Herodotus (c.484-425 BCE) was an ancient Greek writer, born in Halicarnassus, a city on the southwestern coast of what is now Turkey. He lived during one of the most dramatic periods in the ancient world: the wars between the Greek city-states and the Persian Empire. He is called the father of history, a title given to him by the Roman writer Cicero, because he was the first person we know of who systematically investigated the past through inquiry and travel rather than simply recording myths or royal chronicles. The word history itself comes from the Greek word he used in the opening of his work, historie, meaning inquiry or investigation. He travelled extensively across the known world, visiting Egypt, the Persian Empire, Scythia in what is now Ukraine and Russia, and many other places. He talked to people, visited sites of important events, collected stories, and tried to understand why things had happened. His great work, which we call The Histories, tells the story of the wars between Greece and Persia but ranges far beyond this into the customs, geography, and history of dozens of peoples. He died around 425 BCE, probably in the Greek colony of Thurii in southern Italy.
Herodotus matters because he invented a new way of understanding the human past: through systematic inquiry, the comparison of different accounts, and the attempt to understand events by explaining their causes rather than simply recording that they happened. He insisted on going to see things for himself and on hearing different perspectives, including the perspectives of non-Greek peoples whom other Greeks dismissed as barbarians. He reported what he had heard honestly, even when accounts conflicted, noting when he found a story implausible rather than simply accepting it. This combination of curiosity about the wider world, methodological honesty about uncertainty, and genuine interest in why things happen rather than only what happened established the foundations of historical inquiry. He also matters as someone who took seriously the customs, beliefs, and perspectives of people very different from himself, in a way that anticipates modern anthropology and the argument that understanding other cultures requires engaging with them on their own terms.
Tom Holland's translation of The Histories (2013, Penguin) is the most accessible modern translation for general readers.
Edith Hall's Introducing the Ancient Greeks (2014, Norton) provides vivid context for Herodotus and his world.
James Romm's Herodotus (1998, Yale University Press) is an accessible scholarly introduction.
The Histories itself, in any good modern translation, is remarkably readable: Herodotus is a vivid storyteller and many sections can be read independently.
John Marincola's Greek Historians (2001, Cambridge University Press) places him alongside his successors.
John Boardman's edited collection The Oxford History of Greece and the Hellenistic World (1988, Oxford University Press) provides the archaeological context.
Herodotus simply made up stories and should not be trusted.

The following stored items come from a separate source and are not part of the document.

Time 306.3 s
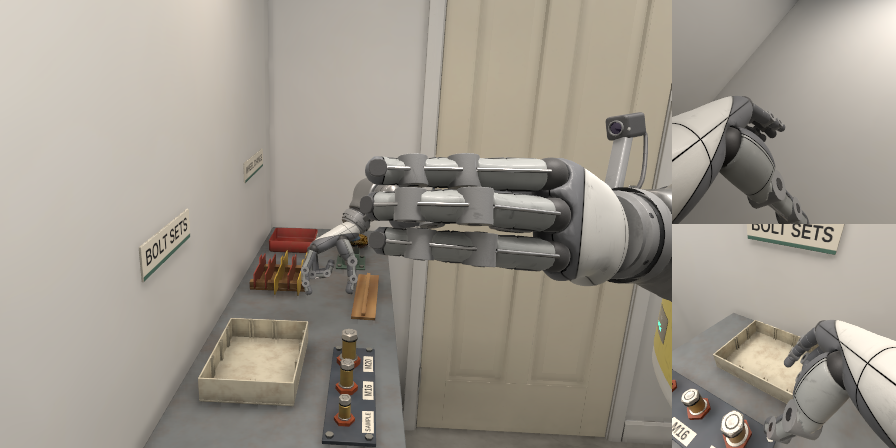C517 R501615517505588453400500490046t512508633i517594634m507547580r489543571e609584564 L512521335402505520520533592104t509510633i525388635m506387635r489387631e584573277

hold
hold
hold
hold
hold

Modern archaeology and other ancient sources have confirmed many of Herodotus's accounts that were once dismissed as invention. His description of Scythian burial customs was confirmed by archaeological excavations. His account of the canal across the Athos peninsula was confirmed. His general account of Persian military organisation has been supported by Persian inscriptions. He was not always accurate and he reported some implausible stories, but he was not simply inventing. He was working with the sources available to him and was often more reliable than his ancient and modern critics acknowledged.
Herodotus was hostile to Persia because he was writing from the Greek perspective.
Herodotus was remarkably evenhanded for a Greek writing about the conflict between Greece and Persia. He portrayed Persian leaders as complex human beings rather than as simple villains. He acknowledged Persian courage and military skill. He was critical of Greek behaviour when it warranted criticism. He showed genuine admiration for Egyptian and Persian culture. He was accused in antiquity of being too sympathetic to non-Greeks. His perspective was shaped by his Greek background, but it was much broader than simple Greek patriotism.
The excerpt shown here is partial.